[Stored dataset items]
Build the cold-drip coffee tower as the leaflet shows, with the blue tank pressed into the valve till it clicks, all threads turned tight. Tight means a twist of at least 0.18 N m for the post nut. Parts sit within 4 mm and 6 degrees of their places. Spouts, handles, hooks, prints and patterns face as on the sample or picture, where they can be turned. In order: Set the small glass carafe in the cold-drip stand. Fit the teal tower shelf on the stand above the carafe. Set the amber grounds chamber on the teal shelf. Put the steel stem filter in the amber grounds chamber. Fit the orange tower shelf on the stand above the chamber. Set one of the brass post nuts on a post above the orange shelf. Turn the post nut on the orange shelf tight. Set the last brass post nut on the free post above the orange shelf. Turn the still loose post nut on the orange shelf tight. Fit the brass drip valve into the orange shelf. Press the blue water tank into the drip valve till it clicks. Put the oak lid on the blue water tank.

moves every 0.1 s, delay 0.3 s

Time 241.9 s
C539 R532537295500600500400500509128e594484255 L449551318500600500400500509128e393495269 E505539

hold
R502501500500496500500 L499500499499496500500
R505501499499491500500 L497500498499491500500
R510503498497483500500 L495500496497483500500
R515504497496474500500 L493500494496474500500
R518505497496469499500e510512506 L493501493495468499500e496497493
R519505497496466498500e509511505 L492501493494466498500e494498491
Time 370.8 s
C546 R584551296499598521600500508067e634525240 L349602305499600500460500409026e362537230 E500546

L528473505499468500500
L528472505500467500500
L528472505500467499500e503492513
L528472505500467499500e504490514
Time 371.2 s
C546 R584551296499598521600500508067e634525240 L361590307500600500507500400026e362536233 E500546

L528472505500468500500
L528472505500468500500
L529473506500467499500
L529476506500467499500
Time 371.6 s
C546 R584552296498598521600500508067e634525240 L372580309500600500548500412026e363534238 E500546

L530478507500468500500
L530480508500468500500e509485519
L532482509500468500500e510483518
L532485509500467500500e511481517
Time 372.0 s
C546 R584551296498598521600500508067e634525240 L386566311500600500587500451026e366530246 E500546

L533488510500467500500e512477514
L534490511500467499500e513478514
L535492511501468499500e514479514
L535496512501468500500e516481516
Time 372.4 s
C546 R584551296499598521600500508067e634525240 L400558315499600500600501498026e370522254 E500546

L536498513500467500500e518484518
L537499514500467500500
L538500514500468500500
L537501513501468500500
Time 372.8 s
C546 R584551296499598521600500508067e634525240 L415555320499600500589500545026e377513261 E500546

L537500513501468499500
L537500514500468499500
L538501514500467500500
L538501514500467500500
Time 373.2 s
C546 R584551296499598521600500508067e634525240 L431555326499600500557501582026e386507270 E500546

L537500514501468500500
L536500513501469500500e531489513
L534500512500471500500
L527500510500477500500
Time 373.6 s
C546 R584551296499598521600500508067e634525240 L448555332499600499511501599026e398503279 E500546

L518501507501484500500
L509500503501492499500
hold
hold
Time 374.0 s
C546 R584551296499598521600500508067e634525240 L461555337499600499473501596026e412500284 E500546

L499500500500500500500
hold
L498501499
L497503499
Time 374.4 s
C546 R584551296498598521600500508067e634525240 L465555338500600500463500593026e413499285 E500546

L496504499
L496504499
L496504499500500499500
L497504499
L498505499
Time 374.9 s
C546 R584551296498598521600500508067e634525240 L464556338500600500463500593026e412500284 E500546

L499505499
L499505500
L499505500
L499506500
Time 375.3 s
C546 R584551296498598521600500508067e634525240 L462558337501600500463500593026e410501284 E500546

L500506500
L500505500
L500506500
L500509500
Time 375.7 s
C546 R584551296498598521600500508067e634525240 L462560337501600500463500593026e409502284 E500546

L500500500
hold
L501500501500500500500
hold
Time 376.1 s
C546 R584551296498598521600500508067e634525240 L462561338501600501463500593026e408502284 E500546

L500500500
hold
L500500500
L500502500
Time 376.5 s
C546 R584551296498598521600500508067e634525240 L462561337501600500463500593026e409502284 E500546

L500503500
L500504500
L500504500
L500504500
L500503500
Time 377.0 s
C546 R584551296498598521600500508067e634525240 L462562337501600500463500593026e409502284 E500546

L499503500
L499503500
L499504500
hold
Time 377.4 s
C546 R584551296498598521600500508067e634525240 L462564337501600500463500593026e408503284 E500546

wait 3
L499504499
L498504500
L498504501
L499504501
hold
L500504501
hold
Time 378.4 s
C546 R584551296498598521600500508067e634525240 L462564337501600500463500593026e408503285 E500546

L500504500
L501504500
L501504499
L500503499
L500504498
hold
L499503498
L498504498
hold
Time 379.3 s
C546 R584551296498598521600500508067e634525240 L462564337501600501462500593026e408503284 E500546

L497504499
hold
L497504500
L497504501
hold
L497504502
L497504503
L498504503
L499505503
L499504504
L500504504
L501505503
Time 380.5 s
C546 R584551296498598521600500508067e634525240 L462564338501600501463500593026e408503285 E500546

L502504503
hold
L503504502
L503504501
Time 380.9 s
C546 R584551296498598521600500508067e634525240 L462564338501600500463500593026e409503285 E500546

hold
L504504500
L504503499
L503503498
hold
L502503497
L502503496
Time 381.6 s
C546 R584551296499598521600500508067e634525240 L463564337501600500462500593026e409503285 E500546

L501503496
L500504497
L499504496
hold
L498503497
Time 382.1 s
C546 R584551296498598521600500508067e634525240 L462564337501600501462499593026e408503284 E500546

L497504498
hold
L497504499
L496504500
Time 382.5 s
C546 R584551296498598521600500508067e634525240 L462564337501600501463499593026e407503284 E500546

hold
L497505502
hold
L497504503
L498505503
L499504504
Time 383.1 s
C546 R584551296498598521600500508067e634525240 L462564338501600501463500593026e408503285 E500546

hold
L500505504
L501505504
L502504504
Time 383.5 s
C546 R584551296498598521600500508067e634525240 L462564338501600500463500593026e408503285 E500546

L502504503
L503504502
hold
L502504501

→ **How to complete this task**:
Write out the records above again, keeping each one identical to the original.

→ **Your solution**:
Build the cold-drip coffee tower as the leaflet shows, with the blue tank pressed into the valve till it clicks, all threads turned tight. Tight means a twist of at least 0.18 N m for the post nut. Parts sit within 4 mm and 6 degrees of their places. Spouts, handles, hooks, prints and patterns face as on the sample or picture, where they can be turned. In order: Set the small glass carafe in the cold-drip stand. Fit the teal tower shelf on the stand above the carafe. Set the amber grounds chamber on the teal shelf. Put the steel stem filter in the amber grounds chamber. Fit the orange tower shelf on the stand above the chamber. Set one of the brass post nuts on a post above the orange shelf. Turn the post nut on the orange shelf tight. Set the last brass post nut on the free post above the orange shelf. Turn the still loose post nut on the orange shelf tight. Fit the brass drip valve into the orange shelf. Press the blue water tank into the drip valve till it clicks. Put the oak lid on the blue water tank.

moves every 0.1 s, delay 0.3 s

Time 241.9 s
C539 R532537295500600500400500509128e594484255 L449551318500600500400500509128e393495269 E505539

hold
R502501500500496500500 L499500499499496500500
R505501499499491500500 L497500498499491500500
R510503498497483500500 L495500496497483500500
R515504497496474500500 L493500494496474500500
R518505497496469499500e510512506 L493501493495468499500e496497493
R519505497496466498500e509511505 L492501493494466498500e494498491
Time 370.8 s
C546 R584551296499598521600500508067e634525240 L349602305499600500460500409026e362537230 E500546

L528473505499468500500
L528472505500467500500
L528472505500467499500e503492513
L528472505500467499500e504490514
Time 371.2 s
C546 R584551296499598521600500508067e634525240 L361590307500600500507500400026e362536233 E500546

L528472505500468500500
L528472505500468500500
L529473506500467499500
L529476506500467499500
Time 371.6 s
C546 R584552296498598521600500508067e634525240 L372580309500600500548500412026e363534238 E500546

L530478507500468500500
L530480508500468500500e509485519
L532482509500468500500e510483518
L532485509500467500500e511481517
Time 372.0 s
C546 R584551296498598521600500508067e634525240 L386566311500600500587500451026e366530246 E500546

L533488510500467500500e512477514
L534490511500467499500e513478514
L535492511501468499500e514479514
L535496512501468500500e516481516
Time 372.4 s
C546 R584551296499598521600500508067e634525240 L400558315499600500600501498026e370522254 E500546

L536498513500467500500e518484518
L537499514500467500500
L538500514500468500500
L537501513501468500500
Time 372.8 s
C546 R584551296499598521600500508067e634525240 L415555320499600500589500545026e377513261 E500546

L537500513501468499500
L537500514500468499500
L538501514500467500500
L538501514500467500500
Time 373.2 s
C546 R584551296499598521600500508067e634525240 L431555326499600500557501582026e386507270 E500546

L537500514501468500500
L536500513501469500500e531489513
L534500512500471500500
L527500510500477500500
Time 373.6 s
C546 R584551296499598521600500508067e634525240 L448555332499600499511501599026e398503279 E500546

L518501507501484500500
L509500503501492499500
hold
hold
Time 374.0 s
C546 R584551296499598521600500508067e634525240 L461555337499600499473501596026e412500284 E500546

L499500500500500500500
hold
L498501499
L497503499
Time 374.4 s
C546 R584551296498598521600500508067e634525240 L465555338500600500463500593026e413499285 E500546

L496504499
L496504499
L496504499500500499500
L497504499
L498505499
Time 374.9 s
C546 R584551296498598521600500508067e634525240 L464556338500600500463500593026e412500284 E500546

L499505499
L499505500
L499505500
L499506500
Time 375.3 s
C546 R584551296498598521600500508067e634525240 L462558337501600500463500593026e410501284 E500546

L500506500
L500505500
L500506500
L500509500
Time 375.7 s
C546 R584551296498598521600500508067e634525240 L462560337501600500463500593026e409502284 E500546

L500500500
hold
L501500501500500500500
hold
Time 376.1 s
C546 R584551296498598521600500508067e634525240 L462561338501600501463500593026e408502284 E500546

L500500500
hold
L500500500
L500502500
Time 376.5 s
C546 R584551296498598521600500508067e634525240 L462561337501600500463500593026e409502284 E500546

L500503500
L500504500
L500504500
L500504500
L500503500
Time 377.0 s
C546 R584551296498598521600500508067e634525240 L462562337501600500463500593026e409502284 E500546

L499503500
L499503500
L499504500
hold
Time 377.4 s
C546 R584551296498598521600500508067e634525240 L462564337501600500463500593026e408503284 E500546

wait 3
L499504499
L498504500
L498504501
L499504501
hold
L500504501
hold
Time 378.4 s
C546 R584551296498598521600500508067e634525240 L462564337501600500463500593026e408503285 E500546

L500504500
L501504500
L501504499
L500503499
L500504498
hold
L499503498
L498504498
hold
Time 379.3 s
C546 R584551296498598521600500508067e634525240 L462564337501600501462500593026e408503284 E500546

L497504499
hold
L497504500
L497504501
hold
L497504502
L497504503
L498504503
L499505503
L499504504
L500504504
L501505503
Time 380.5 s
C546 R584551296498598521600500508067e634525240 L462564338501600501463500593026e408503285 E500546

L502504503
hold
L503504502
L503504501
Time 380.9 s
C546 R584551296498598521600500508067e634525240 L462564338501600500463500593026e409503285 E500546

hold
L504504500
L504503499
L503503498
hold
L502503497
L502503496
Time 381.6 s
C546 R584551296499598521600500508067e634525240 L463564337501600500462500593026e409503285 E500546

L501503496
L500504497
L499504496
hold
L498503497
Time 382.1 s
C546 R584551296498598521600500508067e634525240 L462564337501600501462499593026e408503284 E500546

L497504498
hold
L497504499
L496504500
Time 382.5 s
C546 R584551296498598521600500508067e634525240 L462564337501600501463499593026e407503284 E500546

hold
L497505502
hold
L497504503
L498505503
L499504504
Time 383.1 s
C546 R584551296498598521600500508067e634525240 L462564338501600501463500593026e408503285 E500546

hold
L500505504
L501505504
L502504504
Time 383.5 s
C546 R584551296498598521600500508067e634525240 L462564338501600500463500593026e408503285 E500546

L502504503
L503504502
hold
L502504501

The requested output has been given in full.